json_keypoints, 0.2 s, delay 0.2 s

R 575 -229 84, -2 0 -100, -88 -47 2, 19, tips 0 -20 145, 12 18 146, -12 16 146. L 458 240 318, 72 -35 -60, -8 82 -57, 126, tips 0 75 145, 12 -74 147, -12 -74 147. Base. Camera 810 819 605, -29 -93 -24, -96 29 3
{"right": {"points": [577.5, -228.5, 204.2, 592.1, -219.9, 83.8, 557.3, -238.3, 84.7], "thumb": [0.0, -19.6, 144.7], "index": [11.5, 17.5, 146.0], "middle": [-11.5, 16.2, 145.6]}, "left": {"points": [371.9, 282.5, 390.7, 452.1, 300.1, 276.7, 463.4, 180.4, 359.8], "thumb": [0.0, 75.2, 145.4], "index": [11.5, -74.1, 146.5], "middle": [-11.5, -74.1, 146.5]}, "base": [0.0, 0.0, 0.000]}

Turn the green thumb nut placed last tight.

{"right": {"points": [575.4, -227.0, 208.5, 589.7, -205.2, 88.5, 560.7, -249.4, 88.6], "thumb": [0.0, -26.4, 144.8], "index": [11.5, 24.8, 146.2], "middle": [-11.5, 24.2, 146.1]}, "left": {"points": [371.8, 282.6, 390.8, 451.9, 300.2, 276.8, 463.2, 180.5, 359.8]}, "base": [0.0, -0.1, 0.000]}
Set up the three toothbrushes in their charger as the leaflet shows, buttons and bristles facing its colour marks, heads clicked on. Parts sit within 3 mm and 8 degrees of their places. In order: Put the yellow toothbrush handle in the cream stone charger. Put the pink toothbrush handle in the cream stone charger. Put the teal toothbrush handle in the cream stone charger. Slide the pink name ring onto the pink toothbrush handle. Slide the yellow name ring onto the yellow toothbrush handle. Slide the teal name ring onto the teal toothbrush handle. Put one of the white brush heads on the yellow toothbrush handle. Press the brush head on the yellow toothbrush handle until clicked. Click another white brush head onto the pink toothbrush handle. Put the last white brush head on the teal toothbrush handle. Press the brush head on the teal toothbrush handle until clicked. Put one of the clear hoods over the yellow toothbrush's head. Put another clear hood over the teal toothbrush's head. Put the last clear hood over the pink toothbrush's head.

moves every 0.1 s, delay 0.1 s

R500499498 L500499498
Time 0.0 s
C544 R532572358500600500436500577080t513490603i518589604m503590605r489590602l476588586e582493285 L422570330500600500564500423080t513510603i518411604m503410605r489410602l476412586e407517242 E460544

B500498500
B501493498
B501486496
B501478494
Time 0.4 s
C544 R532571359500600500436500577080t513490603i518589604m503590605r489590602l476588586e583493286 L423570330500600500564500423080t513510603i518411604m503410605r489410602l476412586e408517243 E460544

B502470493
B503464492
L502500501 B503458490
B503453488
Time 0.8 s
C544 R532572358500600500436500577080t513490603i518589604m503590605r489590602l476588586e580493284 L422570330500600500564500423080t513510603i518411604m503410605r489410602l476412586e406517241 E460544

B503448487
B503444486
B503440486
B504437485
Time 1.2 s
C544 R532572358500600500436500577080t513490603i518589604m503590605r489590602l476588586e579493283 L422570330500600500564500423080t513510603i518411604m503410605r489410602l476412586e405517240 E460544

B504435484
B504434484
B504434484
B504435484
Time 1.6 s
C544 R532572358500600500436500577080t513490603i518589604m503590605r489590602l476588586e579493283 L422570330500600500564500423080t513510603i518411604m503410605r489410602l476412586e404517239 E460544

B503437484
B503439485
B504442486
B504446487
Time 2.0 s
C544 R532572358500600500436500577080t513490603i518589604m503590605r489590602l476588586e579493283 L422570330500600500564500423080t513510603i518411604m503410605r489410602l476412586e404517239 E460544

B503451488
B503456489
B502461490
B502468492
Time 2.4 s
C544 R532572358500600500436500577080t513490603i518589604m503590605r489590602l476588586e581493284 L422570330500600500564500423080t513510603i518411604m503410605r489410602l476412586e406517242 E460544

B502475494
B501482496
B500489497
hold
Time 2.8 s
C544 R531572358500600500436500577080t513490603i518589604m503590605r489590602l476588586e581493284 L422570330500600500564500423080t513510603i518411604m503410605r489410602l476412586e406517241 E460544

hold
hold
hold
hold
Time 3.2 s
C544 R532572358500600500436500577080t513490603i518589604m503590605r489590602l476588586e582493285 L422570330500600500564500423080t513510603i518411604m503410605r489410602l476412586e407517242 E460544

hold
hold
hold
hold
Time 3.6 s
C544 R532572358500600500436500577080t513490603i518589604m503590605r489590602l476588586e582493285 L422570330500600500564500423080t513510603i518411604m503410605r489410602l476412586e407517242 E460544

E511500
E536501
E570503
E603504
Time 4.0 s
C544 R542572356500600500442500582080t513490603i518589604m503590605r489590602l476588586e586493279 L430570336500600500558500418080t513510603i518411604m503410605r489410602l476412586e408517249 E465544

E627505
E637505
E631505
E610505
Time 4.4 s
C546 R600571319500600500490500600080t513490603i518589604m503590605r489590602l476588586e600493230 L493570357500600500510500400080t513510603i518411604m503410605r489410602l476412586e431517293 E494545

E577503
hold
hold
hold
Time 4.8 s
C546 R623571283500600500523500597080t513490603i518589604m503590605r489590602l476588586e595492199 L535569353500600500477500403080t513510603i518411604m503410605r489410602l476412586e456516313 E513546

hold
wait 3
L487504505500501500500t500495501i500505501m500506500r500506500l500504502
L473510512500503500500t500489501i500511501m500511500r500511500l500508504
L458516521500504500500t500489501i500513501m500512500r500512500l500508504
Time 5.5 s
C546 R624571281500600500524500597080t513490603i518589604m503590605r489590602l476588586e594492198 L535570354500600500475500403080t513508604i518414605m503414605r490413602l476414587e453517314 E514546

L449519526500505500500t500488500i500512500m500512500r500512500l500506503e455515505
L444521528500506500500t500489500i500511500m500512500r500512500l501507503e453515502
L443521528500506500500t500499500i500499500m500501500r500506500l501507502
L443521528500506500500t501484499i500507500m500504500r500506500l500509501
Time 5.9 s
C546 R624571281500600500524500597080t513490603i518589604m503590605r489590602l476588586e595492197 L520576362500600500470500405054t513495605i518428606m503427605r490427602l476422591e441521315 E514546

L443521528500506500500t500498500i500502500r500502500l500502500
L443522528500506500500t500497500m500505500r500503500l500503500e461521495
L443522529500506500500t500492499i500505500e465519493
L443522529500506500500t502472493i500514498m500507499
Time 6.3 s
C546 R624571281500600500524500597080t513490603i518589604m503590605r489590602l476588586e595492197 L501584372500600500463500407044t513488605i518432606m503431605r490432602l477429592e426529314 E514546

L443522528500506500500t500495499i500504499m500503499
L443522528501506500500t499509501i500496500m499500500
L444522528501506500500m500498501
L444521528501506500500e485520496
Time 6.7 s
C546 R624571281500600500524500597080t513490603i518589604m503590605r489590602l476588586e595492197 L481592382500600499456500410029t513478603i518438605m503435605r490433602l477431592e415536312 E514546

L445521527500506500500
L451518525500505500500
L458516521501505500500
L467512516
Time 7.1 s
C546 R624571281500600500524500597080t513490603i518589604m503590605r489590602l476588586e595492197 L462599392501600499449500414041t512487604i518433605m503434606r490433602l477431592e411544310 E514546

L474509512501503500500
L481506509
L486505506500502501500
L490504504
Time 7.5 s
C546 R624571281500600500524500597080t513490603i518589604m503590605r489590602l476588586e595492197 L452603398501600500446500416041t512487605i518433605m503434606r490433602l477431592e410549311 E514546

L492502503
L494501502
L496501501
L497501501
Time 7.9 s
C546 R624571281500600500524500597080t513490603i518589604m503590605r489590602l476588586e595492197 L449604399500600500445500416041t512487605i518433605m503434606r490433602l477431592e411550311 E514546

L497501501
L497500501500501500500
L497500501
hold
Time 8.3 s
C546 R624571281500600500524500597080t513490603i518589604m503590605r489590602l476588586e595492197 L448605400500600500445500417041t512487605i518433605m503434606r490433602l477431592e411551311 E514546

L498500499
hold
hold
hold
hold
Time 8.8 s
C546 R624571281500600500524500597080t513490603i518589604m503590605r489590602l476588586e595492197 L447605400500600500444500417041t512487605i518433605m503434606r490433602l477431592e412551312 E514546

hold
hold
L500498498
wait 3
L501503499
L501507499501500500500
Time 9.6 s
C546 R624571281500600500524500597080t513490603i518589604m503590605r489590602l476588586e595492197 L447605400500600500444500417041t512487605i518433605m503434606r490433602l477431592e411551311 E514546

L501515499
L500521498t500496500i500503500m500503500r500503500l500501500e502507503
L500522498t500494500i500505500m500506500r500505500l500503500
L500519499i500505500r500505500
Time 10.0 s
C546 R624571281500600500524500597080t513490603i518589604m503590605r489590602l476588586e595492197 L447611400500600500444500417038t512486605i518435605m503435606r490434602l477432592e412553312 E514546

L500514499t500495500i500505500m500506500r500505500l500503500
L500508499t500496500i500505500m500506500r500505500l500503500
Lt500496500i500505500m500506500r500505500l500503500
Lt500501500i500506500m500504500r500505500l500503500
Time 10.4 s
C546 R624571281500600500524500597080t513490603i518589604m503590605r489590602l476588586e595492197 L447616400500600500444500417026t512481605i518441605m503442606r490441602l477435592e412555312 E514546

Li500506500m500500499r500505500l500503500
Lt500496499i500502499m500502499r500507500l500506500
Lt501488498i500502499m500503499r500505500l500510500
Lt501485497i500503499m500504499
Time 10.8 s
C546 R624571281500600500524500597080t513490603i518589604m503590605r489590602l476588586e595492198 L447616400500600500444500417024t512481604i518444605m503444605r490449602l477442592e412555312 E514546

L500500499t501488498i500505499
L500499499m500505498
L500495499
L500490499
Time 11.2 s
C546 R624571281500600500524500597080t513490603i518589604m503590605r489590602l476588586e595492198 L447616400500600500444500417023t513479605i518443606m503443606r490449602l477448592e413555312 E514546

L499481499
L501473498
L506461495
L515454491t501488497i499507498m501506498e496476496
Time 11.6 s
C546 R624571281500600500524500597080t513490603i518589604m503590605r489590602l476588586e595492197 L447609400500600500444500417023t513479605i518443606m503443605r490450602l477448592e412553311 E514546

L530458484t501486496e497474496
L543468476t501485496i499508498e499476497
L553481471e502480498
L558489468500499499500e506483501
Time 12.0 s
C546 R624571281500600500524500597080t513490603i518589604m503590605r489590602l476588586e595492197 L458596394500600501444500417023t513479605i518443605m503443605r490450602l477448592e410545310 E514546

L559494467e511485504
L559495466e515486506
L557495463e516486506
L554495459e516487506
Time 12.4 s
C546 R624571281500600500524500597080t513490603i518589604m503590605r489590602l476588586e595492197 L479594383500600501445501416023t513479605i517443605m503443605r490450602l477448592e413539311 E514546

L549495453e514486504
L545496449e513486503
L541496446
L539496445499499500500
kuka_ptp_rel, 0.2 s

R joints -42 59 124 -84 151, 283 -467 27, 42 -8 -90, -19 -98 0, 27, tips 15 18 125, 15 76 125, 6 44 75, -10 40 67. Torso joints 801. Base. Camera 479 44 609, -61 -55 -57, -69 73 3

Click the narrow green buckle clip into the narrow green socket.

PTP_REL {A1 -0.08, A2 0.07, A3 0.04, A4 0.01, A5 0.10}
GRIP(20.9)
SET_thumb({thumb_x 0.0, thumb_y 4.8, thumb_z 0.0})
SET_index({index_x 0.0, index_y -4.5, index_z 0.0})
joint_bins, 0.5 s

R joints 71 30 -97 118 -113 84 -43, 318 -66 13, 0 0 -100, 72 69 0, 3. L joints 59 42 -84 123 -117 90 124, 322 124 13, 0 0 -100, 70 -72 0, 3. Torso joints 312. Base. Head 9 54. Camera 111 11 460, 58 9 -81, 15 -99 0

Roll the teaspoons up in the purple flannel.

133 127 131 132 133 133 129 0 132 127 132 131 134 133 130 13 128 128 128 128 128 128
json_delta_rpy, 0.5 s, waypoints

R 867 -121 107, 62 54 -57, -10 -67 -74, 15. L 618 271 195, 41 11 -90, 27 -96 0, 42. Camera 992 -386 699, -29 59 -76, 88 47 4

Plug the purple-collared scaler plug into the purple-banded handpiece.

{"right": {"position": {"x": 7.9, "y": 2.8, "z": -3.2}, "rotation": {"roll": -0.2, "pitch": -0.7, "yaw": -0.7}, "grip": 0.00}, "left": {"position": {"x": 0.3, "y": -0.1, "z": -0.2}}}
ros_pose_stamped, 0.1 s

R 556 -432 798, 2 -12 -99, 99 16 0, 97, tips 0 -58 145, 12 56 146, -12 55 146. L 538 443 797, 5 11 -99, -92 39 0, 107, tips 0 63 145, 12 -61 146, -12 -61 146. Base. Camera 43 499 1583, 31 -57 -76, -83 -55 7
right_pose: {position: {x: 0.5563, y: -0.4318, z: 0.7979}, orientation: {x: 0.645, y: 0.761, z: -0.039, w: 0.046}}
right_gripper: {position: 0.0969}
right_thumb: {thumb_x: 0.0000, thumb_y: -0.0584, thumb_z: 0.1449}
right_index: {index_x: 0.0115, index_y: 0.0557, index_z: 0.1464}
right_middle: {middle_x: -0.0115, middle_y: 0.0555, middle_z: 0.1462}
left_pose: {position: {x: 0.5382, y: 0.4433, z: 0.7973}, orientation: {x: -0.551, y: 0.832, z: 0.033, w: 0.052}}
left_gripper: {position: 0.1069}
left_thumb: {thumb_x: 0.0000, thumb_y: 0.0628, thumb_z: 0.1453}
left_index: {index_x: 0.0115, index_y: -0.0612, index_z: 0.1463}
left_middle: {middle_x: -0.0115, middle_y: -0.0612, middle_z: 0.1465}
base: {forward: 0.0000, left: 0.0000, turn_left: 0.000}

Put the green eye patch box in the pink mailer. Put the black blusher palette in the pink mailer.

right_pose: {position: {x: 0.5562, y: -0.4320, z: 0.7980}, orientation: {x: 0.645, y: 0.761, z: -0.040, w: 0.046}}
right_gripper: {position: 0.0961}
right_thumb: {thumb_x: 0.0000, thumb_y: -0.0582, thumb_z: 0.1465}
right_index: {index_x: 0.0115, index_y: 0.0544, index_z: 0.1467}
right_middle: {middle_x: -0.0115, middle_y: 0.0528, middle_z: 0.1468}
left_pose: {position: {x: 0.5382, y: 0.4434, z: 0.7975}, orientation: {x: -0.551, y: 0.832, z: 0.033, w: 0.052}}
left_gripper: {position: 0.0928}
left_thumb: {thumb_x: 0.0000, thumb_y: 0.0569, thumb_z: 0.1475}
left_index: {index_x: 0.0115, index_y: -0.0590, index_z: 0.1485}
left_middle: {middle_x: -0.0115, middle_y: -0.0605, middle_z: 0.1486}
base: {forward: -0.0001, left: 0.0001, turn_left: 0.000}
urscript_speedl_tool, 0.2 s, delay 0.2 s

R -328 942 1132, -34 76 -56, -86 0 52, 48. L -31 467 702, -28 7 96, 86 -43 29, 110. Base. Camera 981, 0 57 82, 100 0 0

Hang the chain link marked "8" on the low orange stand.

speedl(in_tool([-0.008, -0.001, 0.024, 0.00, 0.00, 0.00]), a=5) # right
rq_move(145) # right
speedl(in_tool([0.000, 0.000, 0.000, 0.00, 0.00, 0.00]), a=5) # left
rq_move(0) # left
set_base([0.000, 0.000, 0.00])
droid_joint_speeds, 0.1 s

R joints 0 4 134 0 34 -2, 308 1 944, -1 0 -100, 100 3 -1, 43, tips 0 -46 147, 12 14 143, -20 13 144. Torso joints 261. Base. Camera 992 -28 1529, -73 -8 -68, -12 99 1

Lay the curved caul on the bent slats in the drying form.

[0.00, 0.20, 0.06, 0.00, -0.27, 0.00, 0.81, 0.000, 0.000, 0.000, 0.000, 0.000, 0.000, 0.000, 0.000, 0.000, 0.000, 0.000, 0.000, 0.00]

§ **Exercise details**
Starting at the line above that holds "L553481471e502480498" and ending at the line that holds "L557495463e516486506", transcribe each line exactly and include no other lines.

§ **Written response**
L553481471e502480498
L558489468500499499500e506483501
Time 12.0 s
C546 R624571281500600500524500597080t513490603i518589604m503590605r489590602l476588586e595492197 L458596394500600501444500417023t513479605i518443605m503443605r490450602l477448592e410545310 E514546

L559494467e511485504
L559495466e515486506
L557495463e516486506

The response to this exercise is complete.